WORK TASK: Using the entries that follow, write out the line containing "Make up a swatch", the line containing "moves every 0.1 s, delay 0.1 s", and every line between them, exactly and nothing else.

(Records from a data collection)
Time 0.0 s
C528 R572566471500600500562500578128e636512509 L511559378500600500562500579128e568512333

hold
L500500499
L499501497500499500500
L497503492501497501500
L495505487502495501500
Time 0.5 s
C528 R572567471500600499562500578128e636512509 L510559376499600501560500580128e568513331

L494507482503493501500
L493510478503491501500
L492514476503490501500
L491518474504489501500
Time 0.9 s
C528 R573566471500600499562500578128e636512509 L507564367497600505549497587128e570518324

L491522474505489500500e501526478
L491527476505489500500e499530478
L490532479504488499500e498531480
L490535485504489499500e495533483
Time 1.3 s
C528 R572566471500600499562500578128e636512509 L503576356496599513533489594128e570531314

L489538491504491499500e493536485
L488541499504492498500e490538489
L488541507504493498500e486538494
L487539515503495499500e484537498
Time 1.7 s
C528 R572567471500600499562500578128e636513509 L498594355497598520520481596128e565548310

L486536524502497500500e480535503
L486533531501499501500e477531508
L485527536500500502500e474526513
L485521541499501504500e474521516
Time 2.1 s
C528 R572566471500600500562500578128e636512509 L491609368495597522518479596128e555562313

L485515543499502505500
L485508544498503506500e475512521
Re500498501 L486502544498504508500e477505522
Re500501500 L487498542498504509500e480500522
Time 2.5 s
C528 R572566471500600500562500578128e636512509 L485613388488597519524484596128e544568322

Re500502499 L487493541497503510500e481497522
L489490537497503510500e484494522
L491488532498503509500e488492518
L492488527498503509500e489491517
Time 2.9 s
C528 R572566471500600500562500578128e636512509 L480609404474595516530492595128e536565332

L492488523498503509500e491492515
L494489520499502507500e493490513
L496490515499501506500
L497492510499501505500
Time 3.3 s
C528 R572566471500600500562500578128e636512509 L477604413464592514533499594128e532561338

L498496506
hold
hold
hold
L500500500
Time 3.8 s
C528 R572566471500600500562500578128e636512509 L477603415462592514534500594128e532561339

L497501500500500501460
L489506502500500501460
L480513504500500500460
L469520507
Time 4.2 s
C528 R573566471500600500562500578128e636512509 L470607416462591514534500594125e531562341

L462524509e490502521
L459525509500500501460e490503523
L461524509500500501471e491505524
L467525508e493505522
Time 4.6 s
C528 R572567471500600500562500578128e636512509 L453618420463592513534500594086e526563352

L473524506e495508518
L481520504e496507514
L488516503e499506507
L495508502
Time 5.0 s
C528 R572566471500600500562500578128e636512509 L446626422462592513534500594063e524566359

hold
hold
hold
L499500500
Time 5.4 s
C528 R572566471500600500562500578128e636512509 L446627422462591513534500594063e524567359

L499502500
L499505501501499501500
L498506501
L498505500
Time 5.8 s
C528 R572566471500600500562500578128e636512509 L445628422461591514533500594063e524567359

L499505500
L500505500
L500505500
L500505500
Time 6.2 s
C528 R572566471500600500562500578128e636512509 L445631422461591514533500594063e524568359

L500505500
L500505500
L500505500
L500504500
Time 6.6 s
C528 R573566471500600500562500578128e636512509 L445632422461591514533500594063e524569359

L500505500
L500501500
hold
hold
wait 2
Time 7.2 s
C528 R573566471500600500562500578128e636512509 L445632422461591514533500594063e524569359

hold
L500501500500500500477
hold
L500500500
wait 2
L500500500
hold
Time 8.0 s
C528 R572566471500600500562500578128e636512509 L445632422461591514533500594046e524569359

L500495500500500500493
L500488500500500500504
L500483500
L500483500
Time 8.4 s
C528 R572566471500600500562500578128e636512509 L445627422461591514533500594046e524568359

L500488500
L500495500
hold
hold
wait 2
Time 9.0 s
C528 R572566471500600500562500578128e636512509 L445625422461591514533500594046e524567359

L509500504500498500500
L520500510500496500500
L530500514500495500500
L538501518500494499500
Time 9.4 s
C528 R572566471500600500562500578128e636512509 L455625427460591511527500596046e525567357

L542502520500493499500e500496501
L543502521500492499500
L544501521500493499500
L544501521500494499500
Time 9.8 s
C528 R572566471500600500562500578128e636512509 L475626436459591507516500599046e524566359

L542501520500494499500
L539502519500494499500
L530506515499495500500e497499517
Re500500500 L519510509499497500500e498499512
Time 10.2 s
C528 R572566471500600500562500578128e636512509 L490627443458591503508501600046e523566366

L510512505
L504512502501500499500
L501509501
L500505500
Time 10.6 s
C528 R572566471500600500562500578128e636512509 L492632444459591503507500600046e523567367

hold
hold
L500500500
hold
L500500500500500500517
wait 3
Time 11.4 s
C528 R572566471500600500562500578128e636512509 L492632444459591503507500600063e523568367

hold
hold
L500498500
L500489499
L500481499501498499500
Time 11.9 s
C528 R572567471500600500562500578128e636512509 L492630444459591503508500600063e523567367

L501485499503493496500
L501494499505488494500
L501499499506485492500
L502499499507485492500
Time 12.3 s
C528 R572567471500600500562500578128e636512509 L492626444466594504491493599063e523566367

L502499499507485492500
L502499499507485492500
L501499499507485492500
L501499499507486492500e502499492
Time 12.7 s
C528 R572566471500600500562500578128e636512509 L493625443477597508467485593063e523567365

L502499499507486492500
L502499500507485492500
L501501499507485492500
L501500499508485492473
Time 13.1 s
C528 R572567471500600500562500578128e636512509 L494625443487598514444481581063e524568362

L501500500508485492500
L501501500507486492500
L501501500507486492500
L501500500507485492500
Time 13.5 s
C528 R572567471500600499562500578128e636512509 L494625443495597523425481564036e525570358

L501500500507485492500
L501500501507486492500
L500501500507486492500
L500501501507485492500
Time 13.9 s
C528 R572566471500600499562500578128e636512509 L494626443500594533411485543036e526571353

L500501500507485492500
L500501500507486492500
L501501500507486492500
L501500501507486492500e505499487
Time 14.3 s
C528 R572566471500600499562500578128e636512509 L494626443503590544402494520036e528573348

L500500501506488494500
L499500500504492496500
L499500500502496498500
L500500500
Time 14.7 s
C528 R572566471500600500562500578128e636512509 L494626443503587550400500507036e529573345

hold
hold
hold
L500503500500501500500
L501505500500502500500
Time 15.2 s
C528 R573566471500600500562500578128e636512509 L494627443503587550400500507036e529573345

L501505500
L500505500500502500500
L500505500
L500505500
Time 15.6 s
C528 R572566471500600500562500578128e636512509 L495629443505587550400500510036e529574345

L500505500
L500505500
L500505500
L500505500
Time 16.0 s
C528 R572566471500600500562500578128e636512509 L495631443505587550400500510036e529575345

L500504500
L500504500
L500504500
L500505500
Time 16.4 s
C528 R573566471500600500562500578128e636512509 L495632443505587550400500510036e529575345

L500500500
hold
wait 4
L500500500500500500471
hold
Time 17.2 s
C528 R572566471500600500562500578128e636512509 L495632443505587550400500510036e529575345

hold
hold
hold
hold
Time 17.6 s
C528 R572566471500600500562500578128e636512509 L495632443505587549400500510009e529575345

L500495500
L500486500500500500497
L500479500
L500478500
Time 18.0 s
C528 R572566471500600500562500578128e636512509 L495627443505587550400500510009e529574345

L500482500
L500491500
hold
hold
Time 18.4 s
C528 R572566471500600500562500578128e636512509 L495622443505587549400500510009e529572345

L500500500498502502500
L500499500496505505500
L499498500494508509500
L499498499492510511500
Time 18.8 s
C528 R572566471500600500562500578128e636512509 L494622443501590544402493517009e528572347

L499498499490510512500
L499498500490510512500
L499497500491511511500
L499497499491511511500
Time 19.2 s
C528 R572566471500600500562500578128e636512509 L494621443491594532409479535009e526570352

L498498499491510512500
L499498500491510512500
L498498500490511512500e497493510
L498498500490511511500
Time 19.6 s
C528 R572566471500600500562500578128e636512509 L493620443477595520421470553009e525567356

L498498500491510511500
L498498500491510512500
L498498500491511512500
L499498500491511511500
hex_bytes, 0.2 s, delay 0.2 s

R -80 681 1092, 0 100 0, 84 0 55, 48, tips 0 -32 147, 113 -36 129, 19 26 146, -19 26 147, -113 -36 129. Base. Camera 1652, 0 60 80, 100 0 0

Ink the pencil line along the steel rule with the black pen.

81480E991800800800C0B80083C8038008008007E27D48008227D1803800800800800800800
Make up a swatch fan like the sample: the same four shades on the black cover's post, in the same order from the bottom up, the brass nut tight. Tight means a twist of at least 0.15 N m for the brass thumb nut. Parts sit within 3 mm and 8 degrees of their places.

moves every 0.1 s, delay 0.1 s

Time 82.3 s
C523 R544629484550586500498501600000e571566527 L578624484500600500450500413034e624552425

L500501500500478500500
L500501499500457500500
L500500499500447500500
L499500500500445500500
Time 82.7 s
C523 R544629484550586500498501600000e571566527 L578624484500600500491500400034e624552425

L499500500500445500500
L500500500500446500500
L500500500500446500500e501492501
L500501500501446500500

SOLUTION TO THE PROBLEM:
Make up a swatch fan like the sample: the same four shades on the black cover's post, in the same order from the bottom up, the brass nut tight. Tight means a twist of at least 0.15 N m for the brass thumb nut. Parts sit within 3 mm and 8 degrees of their places.

moves every 0.1 s, delay 0.1 s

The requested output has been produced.